Он уже не спешил. Спустился по трапу, прошелся взад-вперед по полосе, снял шлем и подставил лицо майскому ветру с родными аэродромными примесями, с достоинством извинился перед работниками аэродрома – нервы. Те покивали: понимаем, бывает.
Закурить есть?
Он попыхивал сигареткой, поддавал ногой придорожные одуванчики и радовался жизни. Просто ловил кайф от того, что может вот так идти на своих двоих, пинать одуванчики ботинком и смотреть, как разлетаются парашютики семян, дышать воздухом… Чтобы понять, какой это кайф, надо очень близко познакомиться с курносой.
Правда, капитан даже не подозревал, насколько близко он был с ней знаком.

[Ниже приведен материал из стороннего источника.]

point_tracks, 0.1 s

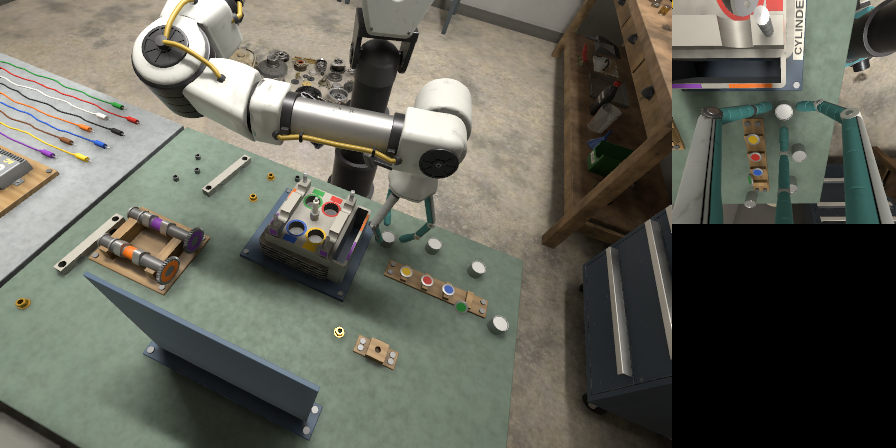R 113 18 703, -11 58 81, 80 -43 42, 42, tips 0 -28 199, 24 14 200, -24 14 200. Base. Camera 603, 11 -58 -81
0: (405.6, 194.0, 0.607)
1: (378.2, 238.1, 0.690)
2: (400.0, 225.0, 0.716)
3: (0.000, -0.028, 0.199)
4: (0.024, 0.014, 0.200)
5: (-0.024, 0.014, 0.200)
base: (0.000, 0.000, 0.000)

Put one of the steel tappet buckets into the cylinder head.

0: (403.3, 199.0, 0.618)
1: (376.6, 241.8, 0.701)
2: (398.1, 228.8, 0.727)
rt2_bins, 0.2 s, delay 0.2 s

Он обогнул свой самолет и увидел торчащий из сопла хвост «сайдвиндера».
Что он почувствовал? Ну, как вам это понятно объяснить…
Ноги подкосились, он сел на свежую аэродромную травку и прикурил одну сигарету от другой…

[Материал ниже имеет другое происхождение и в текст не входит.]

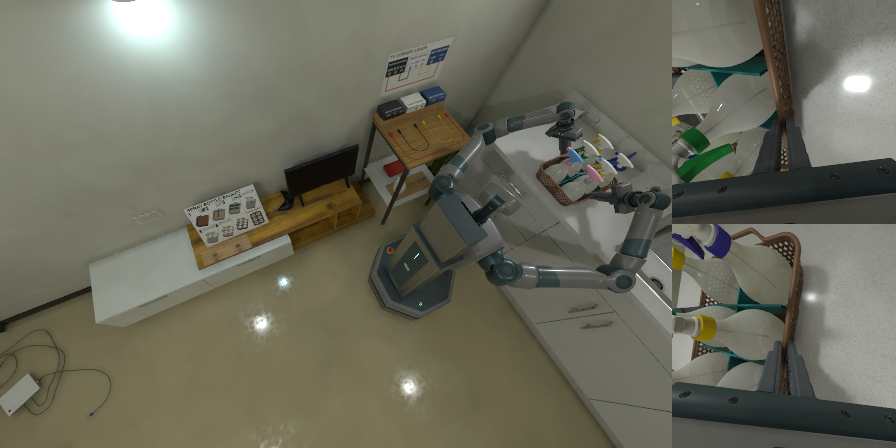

…Новое сообщение из Одессы, из штаба фронта, Драчев выслушал, постепенно меняясь в лице. Из истребителей, патрулирующих небо Крыма, вернулся на базу один? Повторите еще раз: один? Да быть того не может! Драчев был полностью, абсолютно уверен, что аэродромы находятся под его контролем. То, что сообщали из Одессы, было… просто невозможно!
– Рябов! – скомандовал он майору из штаба, – обзвони мне сейчас все аэродромы. Быстро. Пусть доложат обстановку – как там, что там…

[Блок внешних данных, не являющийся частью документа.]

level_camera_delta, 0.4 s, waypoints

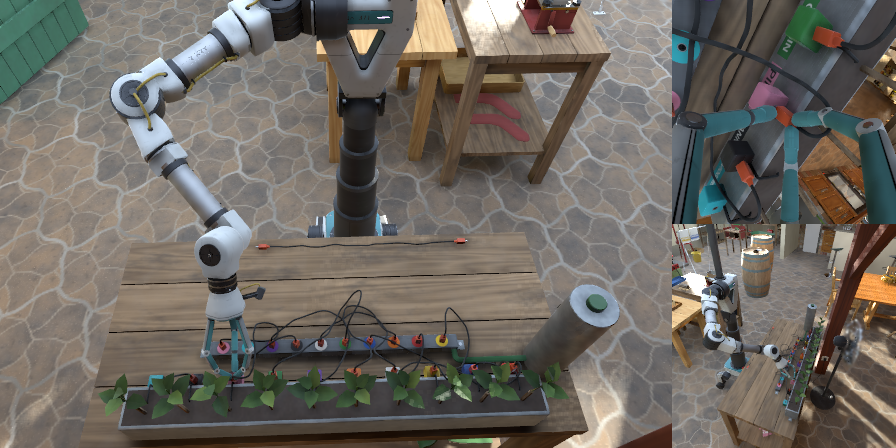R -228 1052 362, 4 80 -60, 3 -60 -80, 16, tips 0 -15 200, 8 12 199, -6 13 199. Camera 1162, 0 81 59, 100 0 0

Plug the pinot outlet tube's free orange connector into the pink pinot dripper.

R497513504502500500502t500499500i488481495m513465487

Аэро-Симфи, 9-я десантно-штурмовая – все на месте, все в порядке. Бельбек, батальон майора Исламова – в-вашу мать, мы тут еле держимся! Помощь! Помощи нам! Саки, сороковая штурмовая бригада – на авиабазе беляки, но мы их сейчас оттуда выбьем, они уже при последнем вздохе. Сары-Булат? Молчание… Кача? Кача не отзывается, но там ведь и нет самолетов, кроме учебных. Но не могли же учебные самолеты и разведывательные вертолеты начисто вымести из крымского неба все грозные МиГи! Качу тоже занесем в черный список.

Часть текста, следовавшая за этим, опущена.